Theranos founder Elizabeth Holmes

Partner Fund Management, a San Francisco-based hedge fund, is suing Theranos for securities fraud, even as the embattled blood testing company is attempting to shift away from the proprietary blood testing technology that regulatory agencies have cited as gravely inaccurate and dangerous.

The hedge fund was a major investor in Theranos, backing it with a $96.1 million investment in 2014. Since then, Theranos has been subject to regulatory ire; this summer, the Centers for Medicare and Medicaid Services banned Holmes from the blood testing business for two years and issued a number of other sanctions in response to Theranos' alleged failures, including inaccurate blood tests that may have caused some physicians to administer incorrect treatment for their patients.

Other sanctions included a limitation of the laboratory's CLIA certificate for the specialty of hematology; a civil monetary penalty; a plan of correction; suspension of the laboratory's approval to receive Medicare and Medicaid payments for any services performed for the specialty of hematology; and cancellation of the laboratory's approval to receive Medicare and Medicaid payments for all laboratory services.

[Also: Theranos shuts down labs, wellness centers, lays off more than 300 workers]

Theranos founder and CEO Elizabeth Holmes is currently appealing the sanctions, but the company has since announced they are closing their clinical labs and wellness centers in California, Arizona, and Pennsylvania. In a recent statement, the company said it has shifted its focus to a "decentralized" miniLab blood-testing system.

In a letter obtained by the Wall Street Journal, Partner Fund Management accused Theranos of "fraudulently inducing" it to invest in the company.

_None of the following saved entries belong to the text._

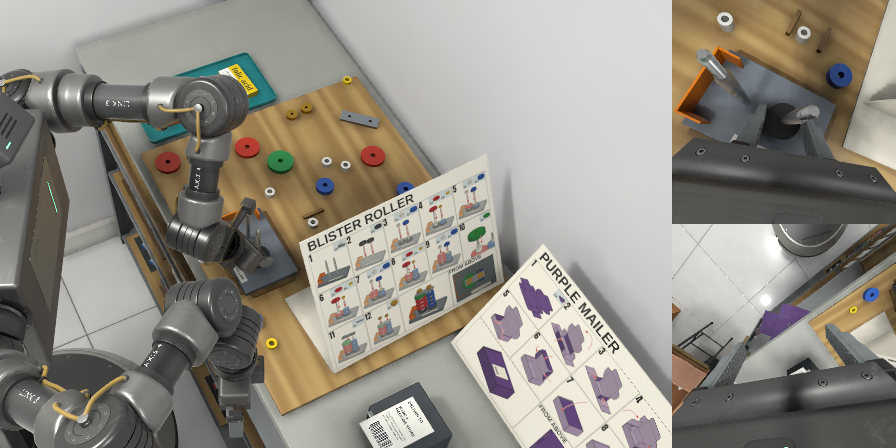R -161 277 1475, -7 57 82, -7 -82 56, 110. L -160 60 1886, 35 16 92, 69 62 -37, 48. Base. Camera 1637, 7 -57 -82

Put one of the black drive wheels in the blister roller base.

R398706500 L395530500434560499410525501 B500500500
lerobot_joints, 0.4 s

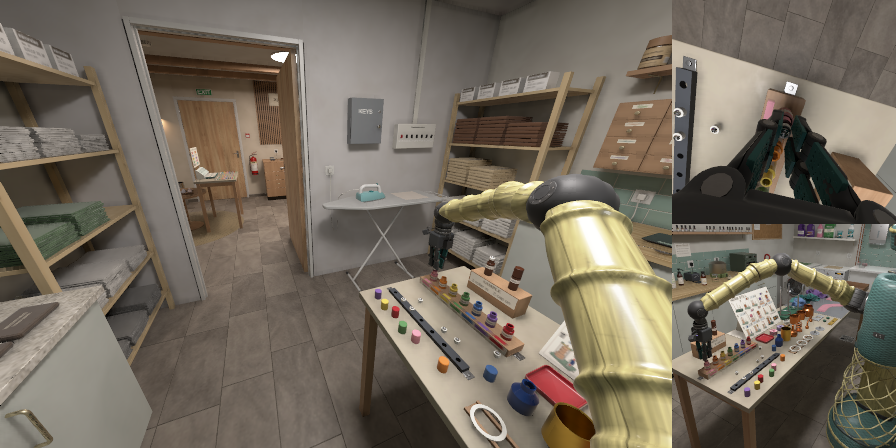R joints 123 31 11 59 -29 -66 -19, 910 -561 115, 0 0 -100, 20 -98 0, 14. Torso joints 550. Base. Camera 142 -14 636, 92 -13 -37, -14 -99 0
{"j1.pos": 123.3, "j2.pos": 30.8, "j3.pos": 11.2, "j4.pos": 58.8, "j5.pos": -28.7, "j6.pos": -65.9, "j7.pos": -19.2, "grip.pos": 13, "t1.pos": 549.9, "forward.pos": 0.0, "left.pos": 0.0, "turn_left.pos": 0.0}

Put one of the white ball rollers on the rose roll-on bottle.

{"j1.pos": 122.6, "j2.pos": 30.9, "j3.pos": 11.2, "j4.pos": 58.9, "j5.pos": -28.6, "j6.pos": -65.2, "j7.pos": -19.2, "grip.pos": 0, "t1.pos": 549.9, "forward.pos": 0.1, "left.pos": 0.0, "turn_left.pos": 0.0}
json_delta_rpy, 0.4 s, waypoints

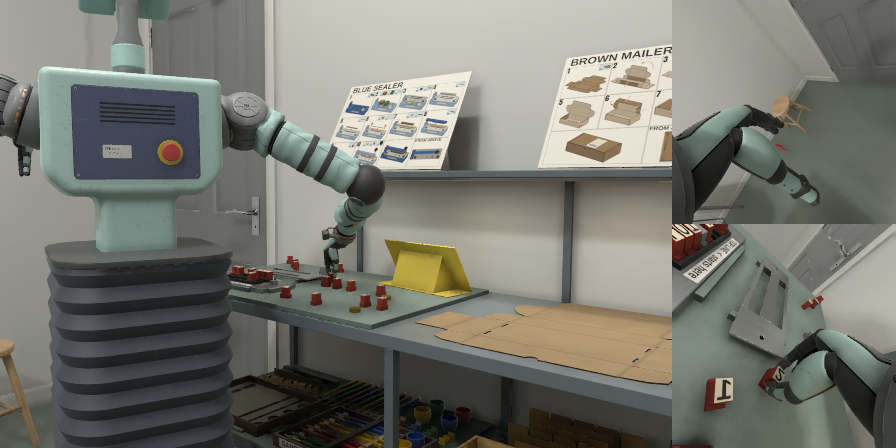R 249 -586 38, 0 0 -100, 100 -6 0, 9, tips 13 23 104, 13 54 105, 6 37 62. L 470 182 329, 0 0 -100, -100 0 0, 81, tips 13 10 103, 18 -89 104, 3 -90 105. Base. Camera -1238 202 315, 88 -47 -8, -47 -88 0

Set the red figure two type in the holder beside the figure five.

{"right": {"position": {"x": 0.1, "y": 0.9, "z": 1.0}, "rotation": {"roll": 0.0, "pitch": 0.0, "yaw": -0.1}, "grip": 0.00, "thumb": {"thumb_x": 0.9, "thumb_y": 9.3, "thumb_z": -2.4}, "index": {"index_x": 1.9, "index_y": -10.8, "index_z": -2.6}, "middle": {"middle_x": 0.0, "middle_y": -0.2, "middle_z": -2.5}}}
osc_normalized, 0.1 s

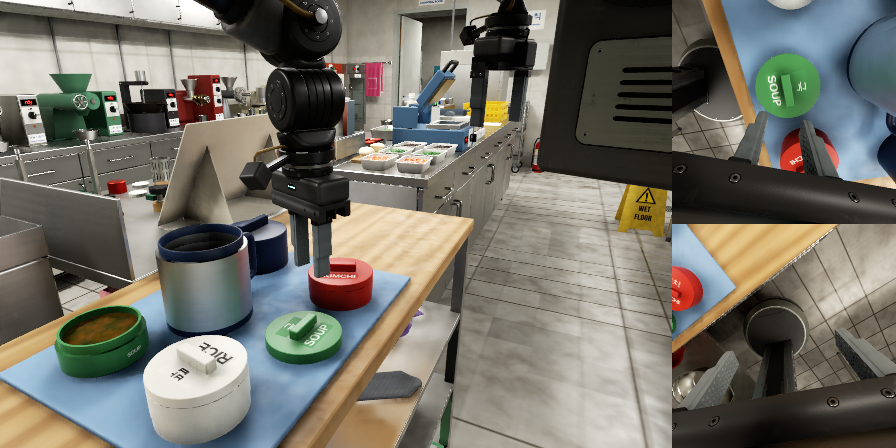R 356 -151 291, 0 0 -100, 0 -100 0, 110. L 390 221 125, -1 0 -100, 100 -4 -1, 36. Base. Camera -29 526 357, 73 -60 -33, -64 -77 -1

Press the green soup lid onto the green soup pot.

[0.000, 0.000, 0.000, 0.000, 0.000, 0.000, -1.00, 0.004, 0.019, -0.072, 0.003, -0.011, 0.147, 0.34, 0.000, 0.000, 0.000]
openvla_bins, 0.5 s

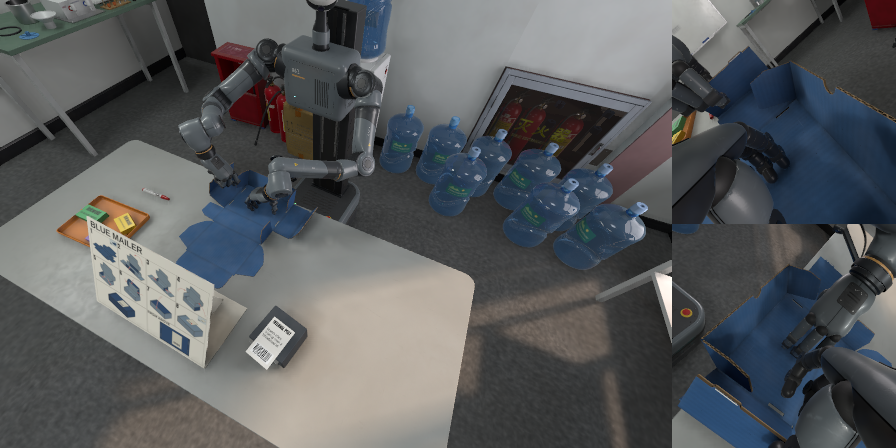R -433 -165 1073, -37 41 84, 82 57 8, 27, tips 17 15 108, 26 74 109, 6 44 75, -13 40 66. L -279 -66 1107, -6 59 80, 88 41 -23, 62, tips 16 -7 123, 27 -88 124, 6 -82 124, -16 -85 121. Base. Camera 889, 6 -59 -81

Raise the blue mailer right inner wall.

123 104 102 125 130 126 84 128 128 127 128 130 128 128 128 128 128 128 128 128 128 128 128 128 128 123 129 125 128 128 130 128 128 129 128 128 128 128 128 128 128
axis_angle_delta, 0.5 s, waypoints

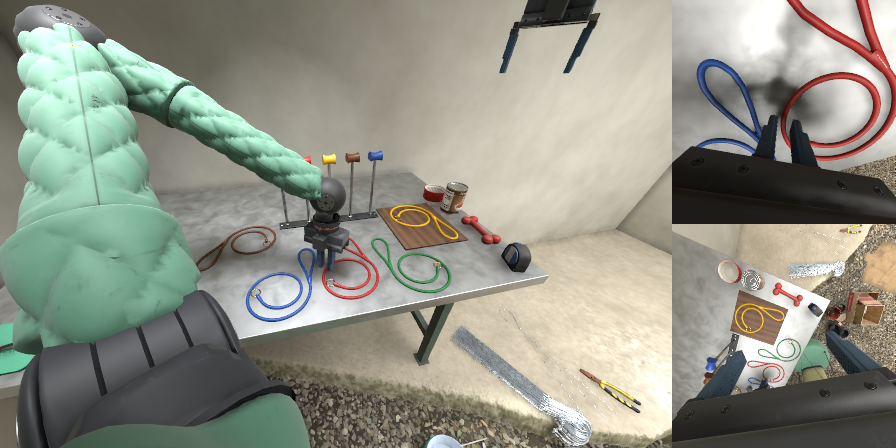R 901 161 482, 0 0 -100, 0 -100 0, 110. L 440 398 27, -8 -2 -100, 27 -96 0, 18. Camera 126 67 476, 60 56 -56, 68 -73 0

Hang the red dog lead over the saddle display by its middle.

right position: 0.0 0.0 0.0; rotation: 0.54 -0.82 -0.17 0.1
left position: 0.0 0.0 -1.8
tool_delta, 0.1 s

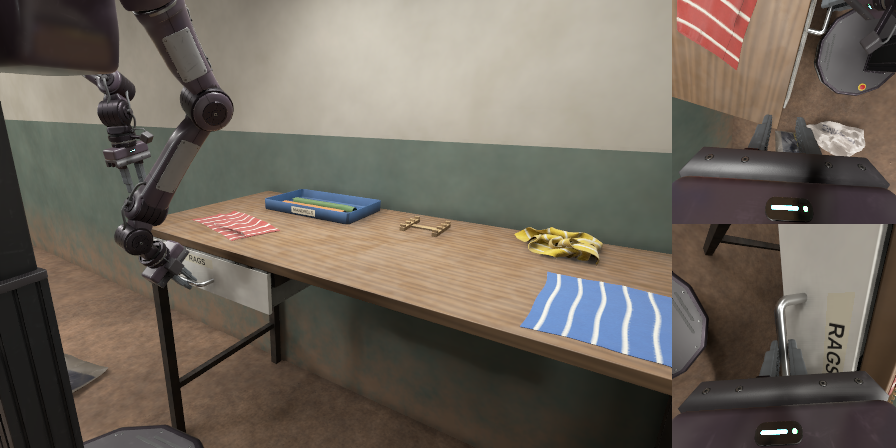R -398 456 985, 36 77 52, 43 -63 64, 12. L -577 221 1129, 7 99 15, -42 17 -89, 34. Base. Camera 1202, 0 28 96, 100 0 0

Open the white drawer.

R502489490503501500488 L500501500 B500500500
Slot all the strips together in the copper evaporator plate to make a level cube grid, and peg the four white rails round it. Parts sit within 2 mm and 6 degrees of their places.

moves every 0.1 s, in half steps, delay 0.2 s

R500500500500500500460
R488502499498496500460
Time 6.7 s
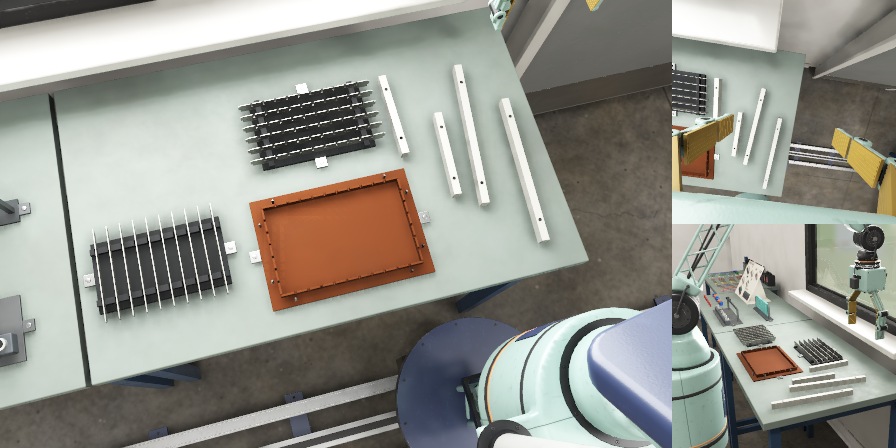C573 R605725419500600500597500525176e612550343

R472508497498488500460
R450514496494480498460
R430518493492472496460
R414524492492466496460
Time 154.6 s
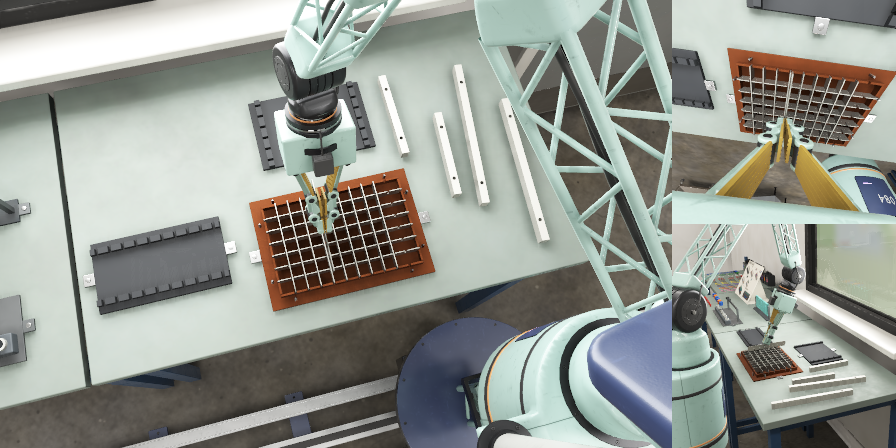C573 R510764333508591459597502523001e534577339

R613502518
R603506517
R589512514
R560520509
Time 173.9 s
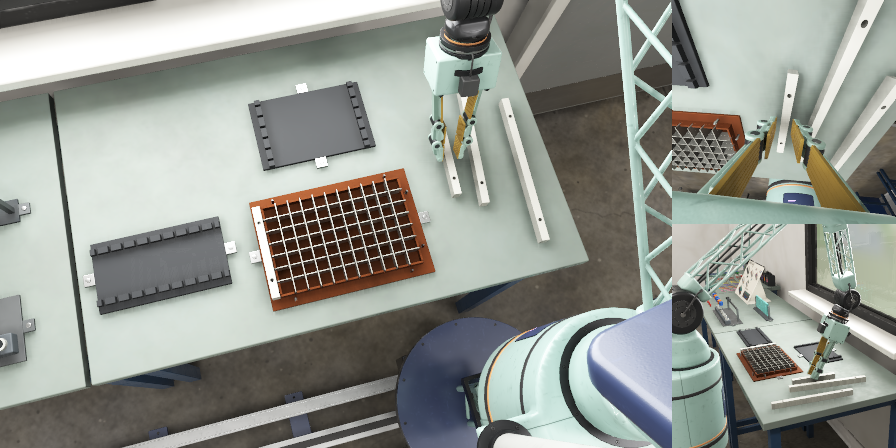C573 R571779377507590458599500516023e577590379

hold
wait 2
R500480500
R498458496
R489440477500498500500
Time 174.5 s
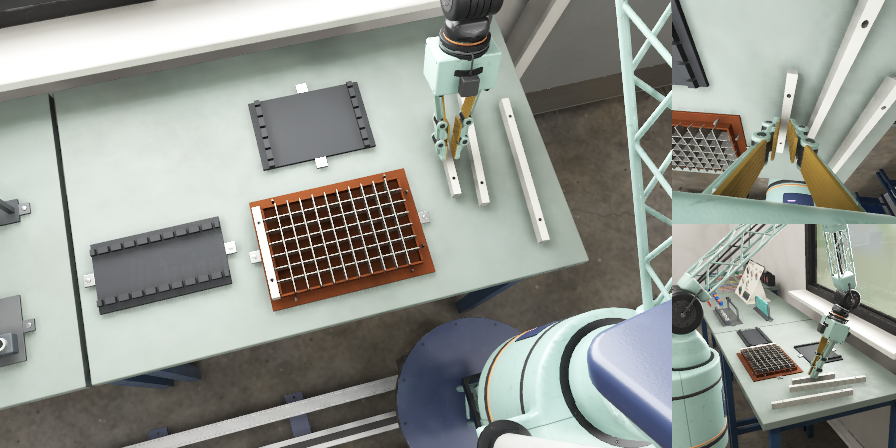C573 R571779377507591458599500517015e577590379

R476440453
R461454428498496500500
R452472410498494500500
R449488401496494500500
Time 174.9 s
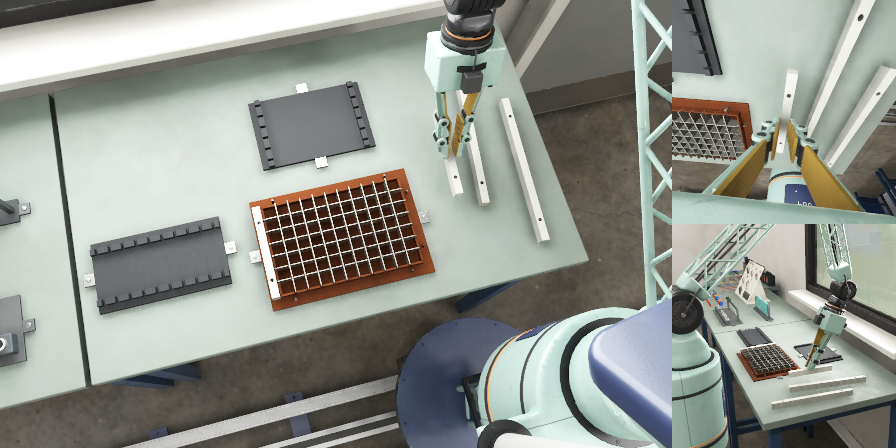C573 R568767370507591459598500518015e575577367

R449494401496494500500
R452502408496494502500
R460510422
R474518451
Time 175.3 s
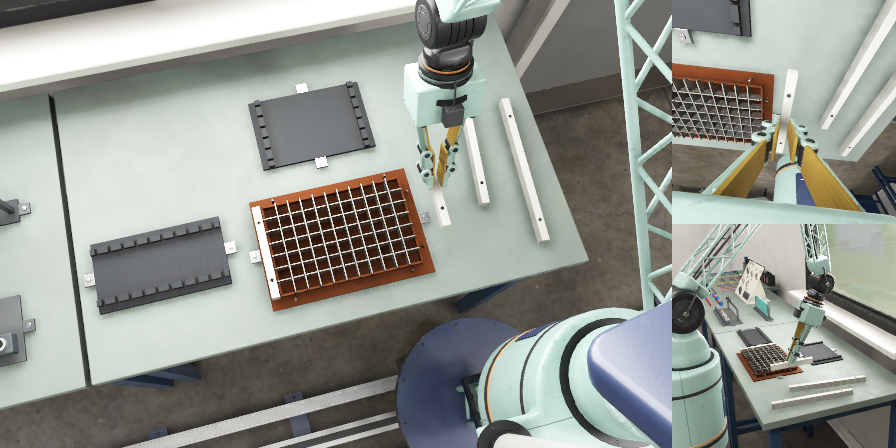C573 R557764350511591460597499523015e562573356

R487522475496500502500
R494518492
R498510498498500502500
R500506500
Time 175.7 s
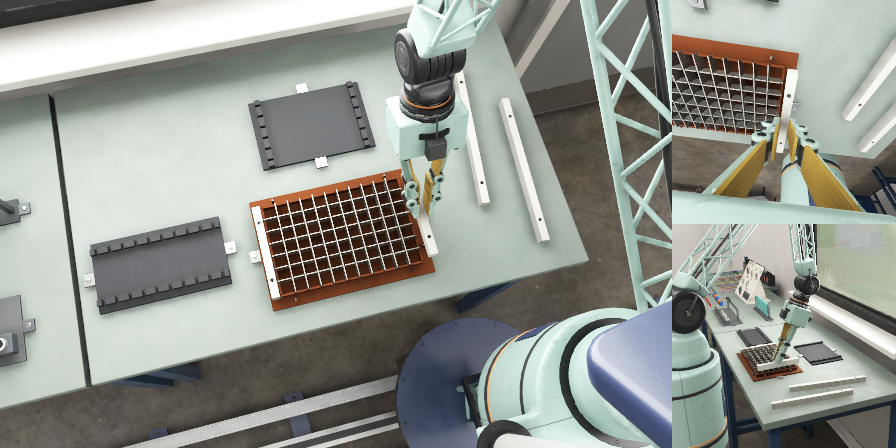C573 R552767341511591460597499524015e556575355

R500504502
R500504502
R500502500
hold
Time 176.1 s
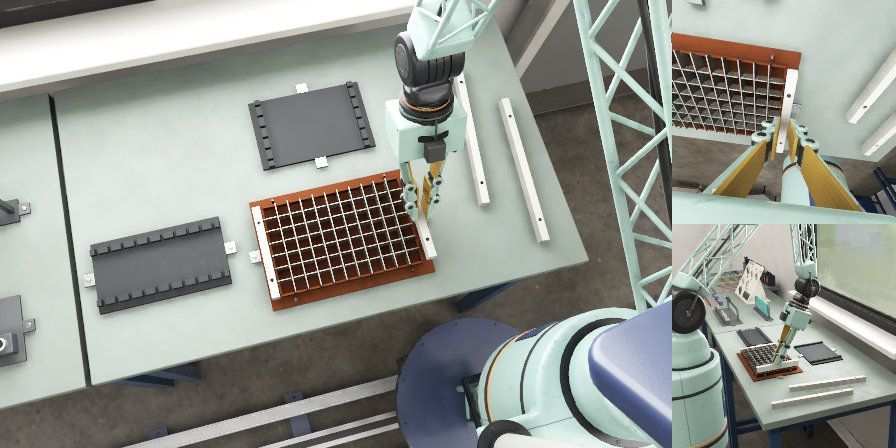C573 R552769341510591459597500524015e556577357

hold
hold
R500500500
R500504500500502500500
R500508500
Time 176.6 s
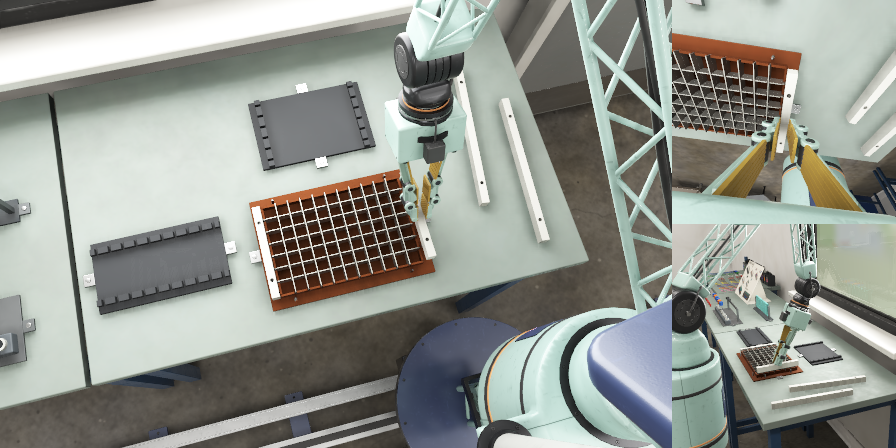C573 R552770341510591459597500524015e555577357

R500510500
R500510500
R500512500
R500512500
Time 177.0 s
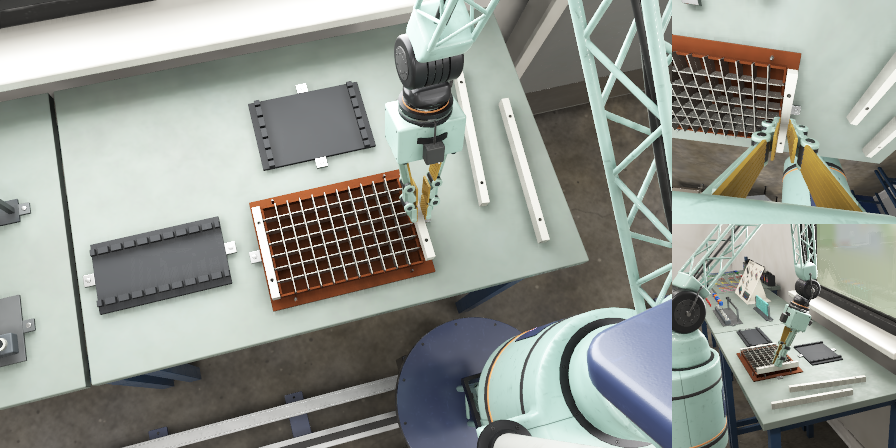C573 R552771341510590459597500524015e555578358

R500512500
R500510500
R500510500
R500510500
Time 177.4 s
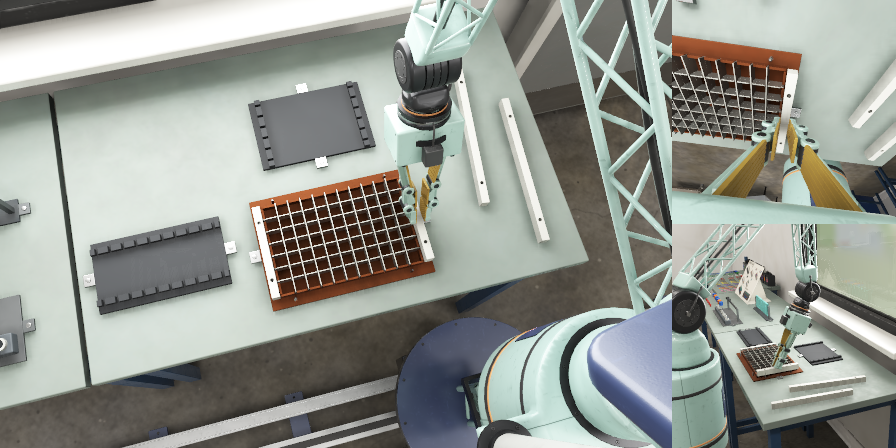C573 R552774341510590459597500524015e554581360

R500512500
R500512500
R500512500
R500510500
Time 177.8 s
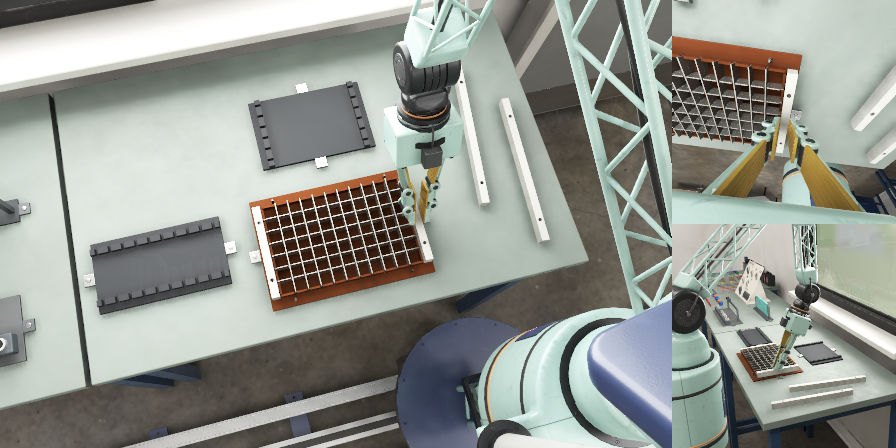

Theranos shot back with a statement on its website Tuesday, saying the suit " is without merit, the assertions are baseless, and the plaintiff is engaging in revisionist history.

"Most of the company statements the plaintiff has cited in its suit were made after the time the plaintiff invested, and could not possibly have been the original basis for investment," the statement reads. "This wholesale reliance on post-investment statements, therefore, negates the claim that the plaintiff was misled."